I am by nature a private person and rarely share much about my inner-circle of family and friends with anyone, particularly outsiders. So you must bare with me as I attempt to relate a recent conversation that I had with my older sister Sherri; a conversation that I think reveals much about the loss of innocence for African-American children and the general naïveté that serves as the foundation of many, not all, whites, even when they live in close proximity or have regular interaction with Black folk.
My sister and I have grown much closer as we have aged, a development that was partially born of my mother going on to be with the Lord; that moment shook both of us to the core and further refined our focus regarding the best things in life, most notably family. Considering that I work in another region, our routine phone conversations are the surest, actually the only, means for me to stay connected with family business. As a grandmother of six, I am certain that you can imagine that many of our conversations surround the happenings of her “grands”. My great nieces and nephews are simultaneously a thorn in her side and the joy of her life, a reality that makes for riveting conversations. And I must tell you that each of these little people is full of personality, frolic, and curiosity; they are the next generation of Black America.
I was not particularly surprised when my sister related that she had been called to the local elementary school because of some form of misbehavior by her eldest grandson, JaShawn. If it were ever possible to meet a kid who is the polar opposite of me, JaShawn is it. This six year old is loud, energetic, engaging, has a humongous personality, and lives his young life with absolutely no regard for any consequences for his actions; of course, it is this latter quality that concerns me the most as Black males simply can not afford such a trait.

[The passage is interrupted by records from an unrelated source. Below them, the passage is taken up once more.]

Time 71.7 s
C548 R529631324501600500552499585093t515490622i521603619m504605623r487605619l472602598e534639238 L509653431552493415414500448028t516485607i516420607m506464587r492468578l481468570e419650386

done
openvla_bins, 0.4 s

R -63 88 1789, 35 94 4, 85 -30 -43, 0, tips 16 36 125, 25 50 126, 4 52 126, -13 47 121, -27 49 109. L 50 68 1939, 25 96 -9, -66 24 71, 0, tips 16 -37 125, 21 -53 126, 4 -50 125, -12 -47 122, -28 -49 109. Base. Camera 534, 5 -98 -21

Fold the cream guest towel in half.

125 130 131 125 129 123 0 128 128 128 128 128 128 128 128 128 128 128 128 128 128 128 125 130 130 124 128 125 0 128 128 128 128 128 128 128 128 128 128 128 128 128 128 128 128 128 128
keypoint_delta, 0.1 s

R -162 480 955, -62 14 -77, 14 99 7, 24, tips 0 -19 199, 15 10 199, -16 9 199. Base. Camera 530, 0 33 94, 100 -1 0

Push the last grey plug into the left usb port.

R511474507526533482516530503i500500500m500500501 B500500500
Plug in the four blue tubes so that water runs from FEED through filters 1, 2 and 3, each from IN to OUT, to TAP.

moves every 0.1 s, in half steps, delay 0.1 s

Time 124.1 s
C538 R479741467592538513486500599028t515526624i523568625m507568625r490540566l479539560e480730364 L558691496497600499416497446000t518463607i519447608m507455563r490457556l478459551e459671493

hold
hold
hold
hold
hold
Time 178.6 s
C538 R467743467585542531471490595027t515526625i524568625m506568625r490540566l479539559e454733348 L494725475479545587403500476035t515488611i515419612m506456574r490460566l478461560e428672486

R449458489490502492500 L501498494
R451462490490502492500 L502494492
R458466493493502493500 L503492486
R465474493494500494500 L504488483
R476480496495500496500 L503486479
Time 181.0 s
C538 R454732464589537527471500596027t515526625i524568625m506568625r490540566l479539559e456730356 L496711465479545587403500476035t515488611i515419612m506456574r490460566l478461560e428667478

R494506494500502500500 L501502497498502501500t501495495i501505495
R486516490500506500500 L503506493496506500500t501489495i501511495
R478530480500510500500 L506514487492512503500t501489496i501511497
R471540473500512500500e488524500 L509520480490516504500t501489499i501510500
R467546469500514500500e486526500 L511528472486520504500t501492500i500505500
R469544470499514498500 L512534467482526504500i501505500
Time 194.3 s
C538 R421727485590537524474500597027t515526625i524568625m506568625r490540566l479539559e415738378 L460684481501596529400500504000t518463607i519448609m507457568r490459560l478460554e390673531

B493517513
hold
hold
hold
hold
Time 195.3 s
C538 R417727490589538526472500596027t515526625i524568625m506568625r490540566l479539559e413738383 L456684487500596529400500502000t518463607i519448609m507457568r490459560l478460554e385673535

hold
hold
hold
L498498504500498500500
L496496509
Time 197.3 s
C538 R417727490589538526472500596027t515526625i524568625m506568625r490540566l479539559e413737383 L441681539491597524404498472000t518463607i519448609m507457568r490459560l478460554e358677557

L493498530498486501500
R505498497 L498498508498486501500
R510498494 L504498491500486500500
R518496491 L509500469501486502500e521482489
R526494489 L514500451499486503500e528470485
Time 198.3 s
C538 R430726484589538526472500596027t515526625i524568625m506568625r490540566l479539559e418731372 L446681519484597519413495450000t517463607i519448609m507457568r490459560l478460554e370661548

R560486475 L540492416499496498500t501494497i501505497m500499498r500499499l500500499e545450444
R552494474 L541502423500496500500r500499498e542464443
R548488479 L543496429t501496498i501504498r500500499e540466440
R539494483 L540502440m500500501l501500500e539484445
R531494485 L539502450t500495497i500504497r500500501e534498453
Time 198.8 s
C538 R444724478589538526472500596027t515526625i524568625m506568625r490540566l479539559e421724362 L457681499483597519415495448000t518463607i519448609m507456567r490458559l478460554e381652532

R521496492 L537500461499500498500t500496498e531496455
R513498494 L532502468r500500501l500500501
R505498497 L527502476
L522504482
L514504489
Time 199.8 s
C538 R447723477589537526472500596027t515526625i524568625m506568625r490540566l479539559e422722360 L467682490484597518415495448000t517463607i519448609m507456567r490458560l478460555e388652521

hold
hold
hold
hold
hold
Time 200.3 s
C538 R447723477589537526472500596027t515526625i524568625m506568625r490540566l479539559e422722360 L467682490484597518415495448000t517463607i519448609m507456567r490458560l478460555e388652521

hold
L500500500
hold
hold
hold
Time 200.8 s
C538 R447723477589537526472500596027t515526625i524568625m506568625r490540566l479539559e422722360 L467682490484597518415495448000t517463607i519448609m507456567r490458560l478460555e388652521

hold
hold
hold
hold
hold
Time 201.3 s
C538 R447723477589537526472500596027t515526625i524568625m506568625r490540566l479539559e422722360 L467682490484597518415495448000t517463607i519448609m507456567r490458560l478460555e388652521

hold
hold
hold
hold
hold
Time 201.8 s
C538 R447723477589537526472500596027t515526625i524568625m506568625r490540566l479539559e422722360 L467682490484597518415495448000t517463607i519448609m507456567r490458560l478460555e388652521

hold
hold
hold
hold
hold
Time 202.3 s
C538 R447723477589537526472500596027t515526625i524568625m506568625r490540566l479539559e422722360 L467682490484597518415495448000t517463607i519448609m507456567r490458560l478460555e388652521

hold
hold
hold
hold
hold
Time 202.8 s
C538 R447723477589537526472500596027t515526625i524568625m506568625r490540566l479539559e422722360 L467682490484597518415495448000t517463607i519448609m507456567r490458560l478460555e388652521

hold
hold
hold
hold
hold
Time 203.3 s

However, when my sister arrived at the school to see what incident occurred with this ‘hard headed little boy’, his teacher, a white female, related that JaShawn had beaten up another child, a white child at that, during recess. Now it is natural to think that the alluded to conflict must have had something to do with race, however, I must remind you that the two combatants were six years old; fortunately, race has not entered into their world. Despite what many want to believe, race is a social construct developed for political reasons and one that we must be socialized to deal with. Put simply, these two children, one black and one white, best friends’ or at worst play pals, were unconcerned with race. Their conflict was of another nature.
My sister related that she was attempting to be simultaneously protective of her grandchild, a posture, despite her fervent denials, that she always assumes, yet respectful of the teacher. The teacher related that the two boys had gotten into a physical altercation and by the time she reached the scene she had to pull JaShawn off of his classmate. However, she made a point to relate that JaShawn had the other boy on the ground, hitting him with a stick, kneeing him in the back, punching him in the head, and calling him the “N-word”. My sister, just looked at her grandchild with utter disappointment; however, she, like the majority of African-Americans, is not very trusting of white educators interpretation of events and asked JaShawn what occurred. He related the following in his unique language that for some reason calls for him to finish his sentences with the word “right”.
“We were playing cops and robbers in the playground, right. Well, he is white and I am Black so he was the police and I was the robber, right. Well, he couldn’t catch me because I am faster than him, right. So I became the cop and he became the robber, right. Well, I caught him, right. And I was in the process of arresting him and taking him to jail, right. And then the teacher came over there and took me from recess, saying that I was in trouble for fighting! Grandma, I wasn’t even fighting, right.”
As I listened to this story, I could feel a humongous laugh building up deep inside my soul. There was quite possibly no greater means of showing the cavernous cultural gap between the differing lives that Americans live in, worlds that are primarily determined by race, class, cultural exposure, historical knowledge, and education. The teacher had no means of comprehending what my sister related to her regarding the primary catalyst to JaShawn’s behavior. She told the teacher, “That is how he has seen the police act in our community. In his mind, that is how you arrest someone. You knock them down, beat them with something, kick and punch them, and then you take them away.” The incredulous teacher responded with a peculiar “Oh!” After a long pause, she related, “but don’t you think that he needs to learn that such behavior is unacceptable?” My sister, a bourgeoning Civil Rights leader, retorted, “I’ll tell him, if you tell the police.” The educator’s only response was, “JaShawn you can go back to class now.”
James Thomas Jones III, Ph.D., M.A., M.A., M.A.